Letter to the editor: SCOTUS discriminates against pro se litigants

The Supreme Court of the United States is involved in a disturbing and blatant form of systemic discrimination against pro se (unrepresented) litigants that needs to be corrected. It is ironic that the highest court in our land, charged with ensuring that the rules and laws of the country are fair and legal, is itself guilty of enacting a most unfair and arguably unlawful rule explicitly forbidding unrepresented litigants from participating in the Supreme Court oral argument process. Rule 28(8) of the Supreme Court of the United States dictates that “Oral arguments may be presented only by members of the Bar of this Court.” This is a blatantly unfair discriminatory rule against unrepresented litigants who should have the same right as represented litigants to participate in the oral argument process. Barring unrepresented litigants from this process is essentially an unlawful systemic form of discrimination against a class of people, i.e., unrepresented litigants. The Supreme Court happily welcomes and accepts the required $300 filing fee from the unrepresented litigants, and accordingly it should be treating the unrepresented litigants with the same degree of respect that it affords represented litigants. But it doesn’t do so and instead chooses to treat the unrepresented litigants as a cash cow as a means to provide a cash flow into the court’s coffers, while at the same time disallowing them the same processes afforded to the represented litigants.

It is not a well-kept secret that the courts disrespect the rights of unrepresented litigants and generally do not give high regard to the merits of their cases. The record speaks for itself in this regard via the overwhelming number of pro se cases that are dismissed, in many cases without so much as a cursory review.
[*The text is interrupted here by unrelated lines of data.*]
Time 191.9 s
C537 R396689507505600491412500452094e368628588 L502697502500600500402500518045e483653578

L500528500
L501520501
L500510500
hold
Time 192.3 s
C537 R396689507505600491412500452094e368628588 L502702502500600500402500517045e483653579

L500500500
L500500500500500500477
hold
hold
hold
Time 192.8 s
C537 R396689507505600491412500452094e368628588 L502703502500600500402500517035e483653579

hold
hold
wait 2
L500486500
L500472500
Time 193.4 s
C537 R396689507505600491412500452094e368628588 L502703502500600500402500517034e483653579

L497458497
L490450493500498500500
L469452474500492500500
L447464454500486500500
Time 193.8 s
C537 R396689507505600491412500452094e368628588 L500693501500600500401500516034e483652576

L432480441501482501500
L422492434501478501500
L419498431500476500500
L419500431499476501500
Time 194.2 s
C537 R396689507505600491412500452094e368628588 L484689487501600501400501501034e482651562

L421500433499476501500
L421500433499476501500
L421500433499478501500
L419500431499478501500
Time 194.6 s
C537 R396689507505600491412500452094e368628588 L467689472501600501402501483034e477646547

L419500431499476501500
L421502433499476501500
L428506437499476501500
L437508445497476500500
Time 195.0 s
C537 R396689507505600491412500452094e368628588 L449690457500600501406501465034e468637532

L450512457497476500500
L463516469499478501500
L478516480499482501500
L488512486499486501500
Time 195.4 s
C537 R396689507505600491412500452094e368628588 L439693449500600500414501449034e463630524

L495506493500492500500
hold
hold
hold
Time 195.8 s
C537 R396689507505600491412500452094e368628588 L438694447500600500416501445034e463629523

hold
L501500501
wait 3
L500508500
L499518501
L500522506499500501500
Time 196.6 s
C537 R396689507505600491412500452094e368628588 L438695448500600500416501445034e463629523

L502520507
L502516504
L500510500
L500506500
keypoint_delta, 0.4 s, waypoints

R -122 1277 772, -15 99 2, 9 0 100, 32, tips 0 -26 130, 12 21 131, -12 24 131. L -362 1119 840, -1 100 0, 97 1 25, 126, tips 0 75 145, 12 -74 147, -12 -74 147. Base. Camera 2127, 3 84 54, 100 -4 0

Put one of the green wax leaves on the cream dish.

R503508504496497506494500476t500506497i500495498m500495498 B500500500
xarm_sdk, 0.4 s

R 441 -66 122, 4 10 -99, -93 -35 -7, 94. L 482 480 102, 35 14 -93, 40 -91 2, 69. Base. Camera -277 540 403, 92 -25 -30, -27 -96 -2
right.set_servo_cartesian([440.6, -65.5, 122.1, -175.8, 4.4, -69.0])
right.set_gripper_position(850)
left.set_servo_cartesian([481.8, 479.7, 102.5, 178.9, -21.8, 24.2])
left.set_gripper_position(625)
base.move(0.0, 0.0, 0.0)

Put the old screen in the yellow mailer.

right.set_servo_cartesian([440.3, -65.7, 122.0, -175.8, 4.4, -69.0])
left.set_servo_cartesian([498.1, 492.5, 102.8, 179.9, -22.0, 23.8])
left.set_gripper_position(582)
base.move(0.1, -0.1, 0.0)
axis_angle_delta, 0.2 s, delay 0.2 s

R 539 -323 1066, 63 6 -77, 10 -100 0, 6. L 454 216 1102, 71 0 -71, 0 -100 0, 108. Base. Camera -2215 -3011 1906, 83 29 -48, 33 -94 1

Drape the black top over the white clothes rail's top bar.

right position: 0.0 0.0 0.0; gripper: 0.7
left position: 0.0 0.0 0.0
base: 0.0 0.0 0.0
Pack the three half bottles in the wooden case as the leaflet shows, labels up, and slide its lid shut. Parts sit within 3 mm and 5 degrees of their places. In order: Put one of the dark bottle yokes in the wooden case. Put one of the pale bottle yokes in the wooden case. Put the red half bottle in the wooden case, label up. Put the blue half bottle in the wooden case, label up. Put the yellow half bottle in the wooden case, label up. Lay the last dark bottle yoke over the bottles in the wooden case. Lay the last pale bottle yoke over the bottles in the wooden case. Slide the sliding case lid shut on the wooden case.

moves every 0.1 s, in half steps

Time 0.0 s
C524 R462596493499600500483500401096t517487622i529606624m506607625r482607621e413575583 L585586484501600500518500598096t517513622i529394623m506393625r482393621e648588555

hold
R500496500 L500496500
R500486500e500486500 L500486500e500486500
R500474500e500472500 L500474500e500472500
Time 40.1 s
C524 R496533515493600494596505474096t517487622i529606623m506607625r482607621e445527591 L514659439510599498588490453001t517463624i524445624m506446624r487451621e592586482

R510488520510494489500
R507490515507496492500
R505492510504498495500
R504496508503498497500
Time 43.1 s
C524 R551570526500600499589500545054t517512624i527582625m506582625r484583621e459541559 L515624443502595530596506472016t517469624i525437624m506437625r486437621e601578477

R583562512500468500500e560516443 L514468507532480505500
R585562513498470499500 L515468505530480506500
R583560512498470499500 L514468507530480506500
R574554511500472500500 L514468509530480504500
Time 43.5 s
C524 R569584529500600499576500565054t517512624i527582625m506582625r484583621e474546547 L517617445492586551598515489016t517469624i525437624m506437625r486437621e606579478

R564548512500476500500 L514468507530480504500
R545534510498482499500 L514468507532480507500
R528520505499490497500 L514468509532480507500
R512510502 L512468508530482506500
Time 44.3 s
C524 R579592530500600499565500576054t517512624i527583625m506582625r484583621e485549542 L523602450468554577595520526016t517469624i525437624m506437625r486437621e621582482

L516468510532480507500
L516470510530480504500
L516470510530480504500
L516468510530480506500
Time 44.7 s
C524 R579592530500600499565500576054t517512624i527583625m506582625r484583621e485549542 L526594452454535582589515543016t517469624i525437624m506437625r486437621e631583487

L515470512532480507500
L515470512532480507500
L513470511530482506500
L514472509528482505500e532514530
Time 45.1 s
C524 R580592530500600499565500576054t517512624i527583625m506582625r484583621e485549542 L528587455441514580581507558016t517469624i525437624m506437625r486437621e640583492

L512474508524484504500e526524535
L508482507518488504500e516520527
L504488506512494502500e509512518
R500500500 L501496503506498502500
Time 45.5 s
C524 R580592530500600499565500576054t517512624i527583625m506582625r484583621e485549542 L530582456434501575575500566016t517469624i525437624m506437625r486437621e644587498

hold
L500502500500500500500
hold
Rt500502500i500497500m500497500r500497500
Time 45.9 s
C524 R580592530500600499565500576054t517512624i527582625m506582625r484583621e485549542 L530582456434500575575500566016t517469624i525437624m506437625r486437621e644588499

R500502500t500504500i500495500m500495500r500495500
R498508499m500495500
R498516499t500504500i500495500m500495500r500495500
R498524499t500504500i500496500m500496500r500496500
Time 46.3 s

Longtime distinguished Judge Richard A. Posner of the United States Court of Appeals for the 7th Circuit sounded the alarm when he said, “The basic thing is that most judges regard these people as kind of trash not worth the time of a federal judge.” (“An Exit Interview With Richard Posner, Judicial Provocateur,” New York Times, Sept. 11, 2017.) This certainly was a red flag as to the need for judicial reforms as to the abusive treatment of pro se litigants in the courts of the United States, including the Supreme Court of the United States, no less with its cavalier rule explicitly forbidding pro se litigants from participating in the oral argument process.

The phrase “Equal justice under law” is engraved above the entrance of the United States Supreme Court building in Washington, D.C. It is hardly “Equal justice under law” when the Supreme Court blatantly discriminates against a class of litigants who represent themselves by putting a rule in place disallowing the pro se litigants from the oral argument process. It is blatantly unfair to be collecting filing fees from pro se litigants to file their cases while at the same time refusing to allow them the same opportunity to participate in the oral argument process afforded to represented litigants. This is blatant systemic discrimination based on class. The Supreme Court should either remove the engraving “Equal justice under law” from the Supreme Court building, or it should remove its discriminatory Rule 28(8) and allow pro se litigants to equally present oral arguments before the court. The Supreme Court cannot have it both ways.